ROCmFP4_FAST is a custom weight format from charlie12345/ROCmFPX (Q4_0_ROCMFP4 preset). Stock llama.cpp will exit with unknown quantization at load time. The system_fingerprint of a correctly-served ROCmFPX GGUF is b1-11d76c2 — a different fingerprint means the wrong binary loaded the file.

Scope of these benchmarks — read this first

These numbers are a light baseline, not a thorough quant evaluation. The mesh's bench framework is built for production agent workload regression-detection on the local stack, not for the kind of multi-axis sweep that upstream quant maintainers typically publish. Specifically:

  • Harness scope is bounded. The numbers below come from llama-bench (KV context ladder), lm-eval-harness IFEval n=50, and Hermes ctx_scaling_bench (KV precision sweep). That's a regression suite, not a quality benchmark.
  • Sample sizes are small. Throughput numbers are single-rep on a single GPU. IFEval is n=50. None are powered for multi-seed significance.
  • No perplexity / wikitext / MMLU. Those are upstream's territory. For a rigorous view, see charlie12345/ROCmFPX's own validation ladder.
  • Single GPU class (RDNA4 16 GB). All measurements on an RX 9060 XT (gfx1201), ROCm 7.2.3. No Strix unified-memory, no CDNA, no multi-GPU, no Vulkan. Cross-hardware generalization is NOT implied. The companion TQ3_4S quant for Blackwell is in a separate repo.
  • No human eval. "IFEval parity and flat throughput" is not a quality verdict on this specific quant for every use case.

What this IS good for: a quick signal that the quant (a) loads, (b) runs at sane throughput, (c) doesn't break the mesh's agent tool-calling, (d) scales predictably with context. What this is NOT good for: claiming "this is the best quant of this model," reproducing academic benchmark results, or substituting for upstream's validation work.

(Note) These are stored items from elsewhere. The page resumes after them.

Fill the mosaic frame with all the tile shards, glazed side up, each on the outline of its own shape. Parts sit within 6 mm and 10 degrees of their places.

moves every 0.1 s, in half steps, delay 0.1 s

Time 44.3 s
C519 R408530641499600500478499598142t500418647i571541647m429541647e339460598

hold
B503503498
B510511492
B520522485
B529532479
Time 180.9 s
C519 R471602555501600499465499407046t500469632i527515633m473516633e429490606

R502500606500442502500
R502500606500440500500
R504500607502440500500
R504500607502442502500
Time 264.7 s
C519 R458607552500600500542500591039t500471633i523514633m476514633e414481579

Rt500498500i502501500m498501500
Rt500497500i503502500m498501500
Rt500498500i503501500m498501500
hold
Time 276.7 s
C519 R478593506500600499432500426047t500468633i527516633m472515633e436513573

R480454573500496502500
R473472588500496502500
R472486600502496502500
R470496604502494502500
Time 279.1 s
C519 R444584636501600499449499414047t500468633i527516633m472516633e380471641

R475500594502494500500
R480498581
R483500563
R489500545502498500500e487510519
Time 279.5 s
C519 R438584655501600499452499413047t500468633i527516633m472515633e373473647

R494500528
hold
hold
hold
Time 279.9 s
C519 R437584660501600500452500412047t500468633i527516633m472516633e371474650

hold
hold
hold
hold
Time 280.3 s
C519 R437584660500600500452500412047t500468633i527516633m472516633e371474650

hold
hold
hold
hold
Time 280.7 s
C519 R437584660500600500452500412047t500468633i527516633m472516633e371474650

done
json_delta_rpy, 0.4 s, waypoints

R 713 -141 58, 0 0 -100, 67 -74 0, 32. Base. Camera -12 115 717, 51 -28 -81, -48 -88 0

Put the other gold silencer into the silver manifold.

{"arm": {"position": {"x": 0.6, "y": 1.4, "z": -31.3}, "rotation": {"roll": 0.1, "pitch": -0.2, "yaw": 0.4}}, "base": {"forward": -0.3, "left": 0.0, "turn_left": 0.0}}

For a rigorous view, see Qwen/Qwen3.6-27B (parent model), charlie12345/ROCmFPX (quantizer), and the meshina-benches repo for the full raw bench reports.

What we measured

Context ceiling (q4_0 KV, AMD RDNA4 RX 9060 XT)

Throughput is flat across the entire tested range. KV precision affects VRAM, not token speed.

KV type Ctx TG tok/s PP tok/s VRAM (MiB) Status
f16 32768 17.7 102.7 16174 OK
q4_0 65536 17.26 100.54 15282 OK
q4_0 98304 17.22 100.11 15857 OK
q4_0 131072 17.23 99.93 16282 OK
q8_0 65536 17.36 101.18 16236 OK

Ceilings: f16 KV caps at 32k, q8_0 at 64k, q4_0 reaches 131k (OOM at 152k — <200 MiB headroom). Asymmetric q8-K + q4-V fails at all ctx sizes.

IFEval n=50 — ROCmFP4_FAST (RDNA4)

Metric ROCmFP4_FAST (AMD) TQ3_4S (Blackwell) Δ
prompt_level_loose 0.32 ± 0.067 0.34 ± 0.068 -0.02
inst_level_loose 0.487 0.474 +0.013
inst_level_strict 0.487 0.461 +0.026

Cross-format parity holds within 2pp on all metrics.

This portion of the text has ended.